Thrombosis risk in nephrotic syndrome varies, with the highest in MN, followed by focal segmental glomerulonephritis (FSGS), and the lowest in IgA nephropathy (IgAN) [12]. In a study involving 1,313 patients, VTE frequency was highest in MN, correlating with proteinuria severity and inversely with albumin levels; serum albumin of <2.8 gm/dL had a 3.9 times increased risk, and <2.2 gm/dL had a 5.8 times increased risk, with each 1 gm/dL decrease in serum albumin corresponding to 2.13 times increased VTE risk [13,14]. The diagnosis and understanding of factors contributing to MN are crucial for timely intervention, preventing progression to end-stage renal disease (ESRD). Approximately one-third of MN patients develop ESRD. Prompt identification of MN is essential, even with limited laboratory abnormalities such as isolated hypoalbuminemia, due to the risks of ESRD and venous thromboembolism (VTE). Significant clinical findings include periorbital edema, hyperlipidemia, proteinuria, hypercoagulability, and hypoalbuminemia [15,16].

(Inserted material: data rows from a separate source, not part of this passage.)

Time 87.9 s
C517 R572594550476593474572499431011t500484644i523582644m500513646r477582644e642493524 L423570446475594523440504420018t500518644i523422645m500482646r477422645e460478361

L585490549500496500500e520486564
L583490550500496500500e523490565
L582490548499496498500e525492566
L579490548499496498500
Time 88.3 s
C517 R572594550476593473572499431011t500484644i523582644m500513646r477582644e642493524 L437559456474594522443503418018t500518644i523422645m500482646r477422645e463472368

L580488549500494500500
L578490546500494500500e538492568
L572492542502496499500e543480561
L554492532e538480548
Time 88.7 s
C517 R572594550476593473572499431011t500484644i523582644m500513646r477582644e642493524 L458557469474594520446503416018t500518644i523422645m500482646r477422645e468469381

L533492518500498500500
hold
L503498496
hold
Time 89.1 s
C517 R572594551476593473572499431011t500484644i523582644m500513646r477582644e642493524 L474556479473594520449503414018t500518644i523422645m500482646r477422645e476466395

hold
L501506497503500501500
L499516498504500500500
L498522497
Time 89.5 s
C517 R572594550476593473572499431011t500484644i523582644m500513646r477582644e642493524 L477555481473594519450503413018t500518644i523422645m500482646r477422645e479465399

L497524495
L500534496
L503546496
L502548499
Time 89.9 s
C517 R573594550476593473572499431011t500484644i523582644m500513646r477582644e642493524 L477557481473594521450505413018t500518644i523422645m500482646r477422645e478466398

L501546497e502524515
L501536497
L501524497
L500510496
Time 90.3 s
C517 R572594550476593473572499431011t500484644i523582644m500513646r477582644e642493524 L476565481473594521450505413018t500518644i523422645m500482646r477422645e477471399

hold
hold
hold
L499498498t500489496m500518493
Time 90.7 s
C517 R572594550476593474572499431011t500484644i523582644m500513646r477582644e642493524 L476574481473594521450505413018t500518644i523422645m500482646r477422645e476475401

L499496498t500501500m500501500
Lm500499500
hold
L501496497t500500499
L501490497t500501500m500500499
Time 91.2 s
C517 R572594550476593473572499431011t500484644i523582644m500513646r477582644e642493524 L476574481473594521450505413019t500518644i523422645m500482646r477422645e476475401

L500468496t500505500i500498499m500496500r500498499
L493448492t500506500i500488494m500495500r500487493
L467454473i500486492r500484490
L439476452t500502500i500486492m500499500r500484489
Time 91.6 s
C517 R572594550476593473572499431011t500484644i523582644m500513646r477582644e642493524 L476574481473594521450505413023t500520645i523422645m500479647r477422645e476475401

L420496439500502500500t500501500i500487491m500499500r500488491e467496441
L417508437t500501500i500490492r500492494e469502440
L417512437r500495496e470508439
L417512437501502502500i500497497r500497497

The management of acute RVT depends on whether the patient presents with AKI. Patients without AKI generally receive therapeutic anticoagulation, while those with AKI may undergo thrombolytic therapy with or without thrombectomy, followed by restorative anticoagulation maintenance [14,16]. Patients with undiagnosed nephrotic syndrome, especially in MN, may present initially with venous thromboembolism (VTE) or arterial thromboembolic (ATE) events. The current Kidney Disease: Improving Global Outcomes (KDIGO) guidelines suggest prophylactic anticoagulation in nephrotic syndrome patients, considering thromboembolic (TE) and bleeding risks [13-16]. Research suggests considering prophylactic anticoagulation for patients with severe hypoalbuminemia due to the hypercoagulable state in MN [13-17]. In our case, a patient with MN and bilateral RVT was initially treated with heparin but later underwent thrombolysis followed by apixaban due to inadequate response.
Conclusions
MN is a prevalent cause of nephrotic syndrome in adults, with primary and secondary forms. NELL-1-associated MN is emerging as a distinctive entity. This case underscores the complex management of NELL-1-positive MN complicated by AKI from bilateral RVT. Swift diagnosis and intervention are crucial to prevent end-stage renal disease and thrombotic complications. Tailored management strategies should consider individual patient characteristics, including immunosuppression and anticoagulation. Further research on serum anti-NELL-1 antibodies as biomarkers and anticoagulation guidelines in MN patients is needed. A multidisciplinary approach involving nephrologists, hematologists, and interventional radiologists is vital for optimizing outcomes in such complex nephrotic syndromes.